The display changed. Her landing point was marked by a green circle. Surrounding it were red arrows indicating predicted wind direction and strength. Also projected was a small diagrammatical figure that represented herself; a blue arrow indicated that she needed to tilt in a north-easterly direction. She did so and the arrow disappeared.

It was her first skydive. That had not perturbed Michaels, however. “The pragmatics of time travel, Saskia. We don’t want you appearing in solid rock.”

Seconds later, the parachute opened. Gravity pulled her blood into her boots. The air became calm. She aimed for the green circle but she was clumsy with the cords. They were poor for turning. As she pulled one, she dropped towards that side. She had barely enough height to curse the design before her boots connected with Scotland. Remembering Jennifer’s instructions, she held her feet together and rolled to one side. After the silence of the slow parachute descent, the sound of her impact was deafening.

She was sitting on a gentle hillside. There was no sign of anyone. The sky was clear above and some birds sang in the sparse trees. She disconnected her parachute and gathered it together. From her right thigh pocket she took a phial of enzyme. She broke the seal and dribbled it over the parachute. Soon it was gone.

Saskia switched off her hood and breathed the air of the glen. It was clear and cold. The computer on her arm indicated that she was in a valley on the south side of the research centre. It was likely that David Proctor and his colleagues were working directly beneath her.

She was alone. Help was twenty years away.

Five minutes later they came for her. A parachutist descending on the complex would not be ignored. She checked again that her suit contained no markings. She had no weapon, food or spare clothing. If Michaels was correct, Hartfield would arrive at the same place in twenty minutes’ time.
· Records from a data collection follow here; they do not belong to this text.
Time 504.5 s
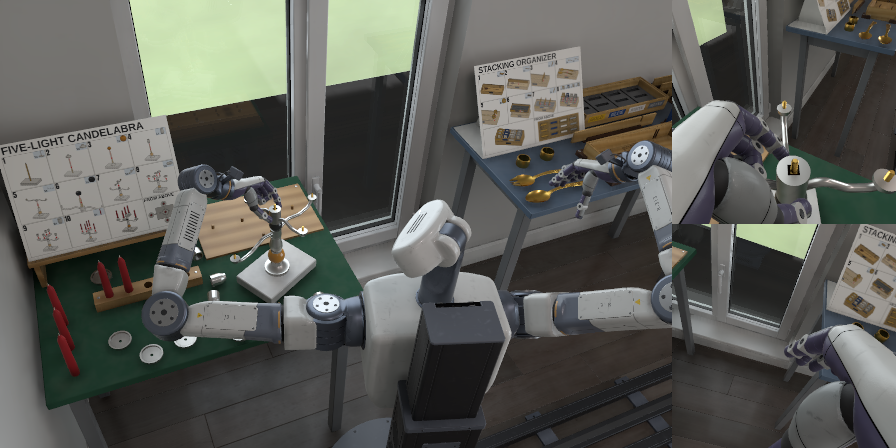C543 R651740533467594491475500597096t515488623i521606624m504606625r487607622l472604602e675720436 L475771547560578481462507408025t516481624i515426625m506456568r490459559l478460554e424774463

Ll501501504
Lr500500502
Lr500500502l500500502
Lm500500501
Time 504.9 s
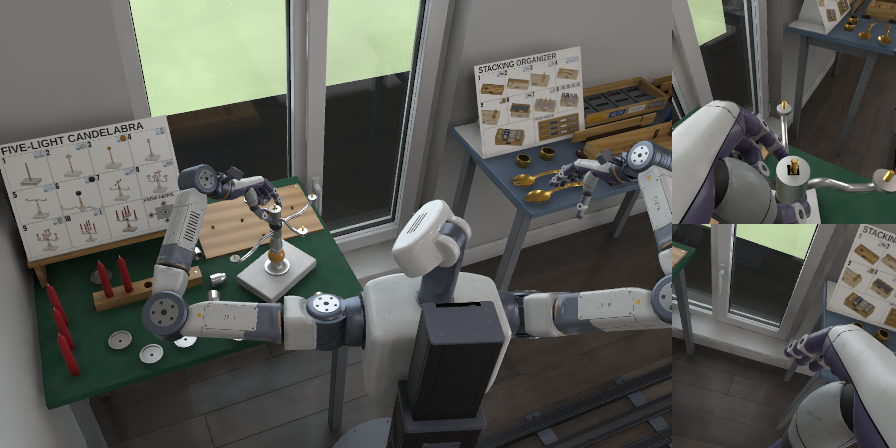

She fantasised that she would hide nearby and tackle him. She would destroy his notes on the nanotechnology, allow him to be captured, and make good her own escape. But she was destined to write a message for her future self, place it under a rock outside Proctor’s laboratory, and write another message on the nearby wall.

So the guards came. She smiled. They ignored her German ramblings.
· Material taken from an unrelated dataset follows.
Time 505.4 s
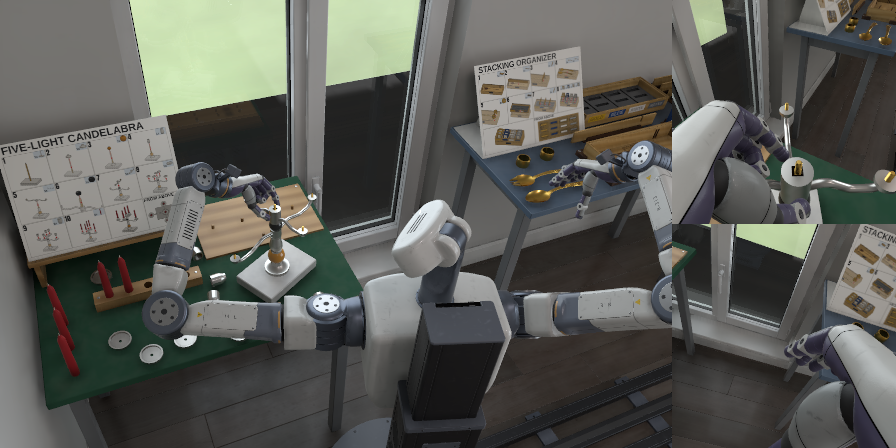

They took her downhill towards the River Almond and up again, past the tennis courts she and Scottie had seen, to the front entrance of the hotel. Again she felt the gravel crunch under her feet; again she smelled the pine. The hotel loomed. The east and west wings were welcoming arms, but Saskia had not felt welcome on her first visit and she certainly didn’t now. An unarmed guard walked alongside while three others walked ten paces behind. There were no blind spots, no escape.

Again she walked past the statue of Prometheus. It was running. She thought of him chained to a rock, punished by Zeus, but now the thought was the key to a room that was already unlocked. It had no power.